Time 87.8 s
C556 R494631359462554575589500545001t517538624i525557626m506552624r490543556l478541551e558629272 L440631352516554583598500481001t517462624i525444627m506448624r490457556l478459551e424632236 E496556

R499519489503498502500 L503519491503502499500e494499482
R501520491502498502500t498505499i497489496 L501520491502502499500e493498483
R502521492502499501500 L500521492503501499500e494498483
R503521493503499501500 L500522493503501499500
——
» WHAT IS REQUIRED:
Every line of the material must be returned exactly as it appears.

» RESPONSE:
Time 87.8 s
C556 R494631359462554575589500545001t517538624i525557626m506552624r490543556l478541551e558629272 L440631352516554583598500481001t517462624i525444627m506448624r490457556l478459551e424632236 E496556

R499519489503498502500 L503519491503502499500e494499482
R501520491502498502500t498505499i497489496 L501520491502502499500e493498483
R502521492502499501500 L500521492503501499500e494498483
R503521493503499501500 L500522493503501499500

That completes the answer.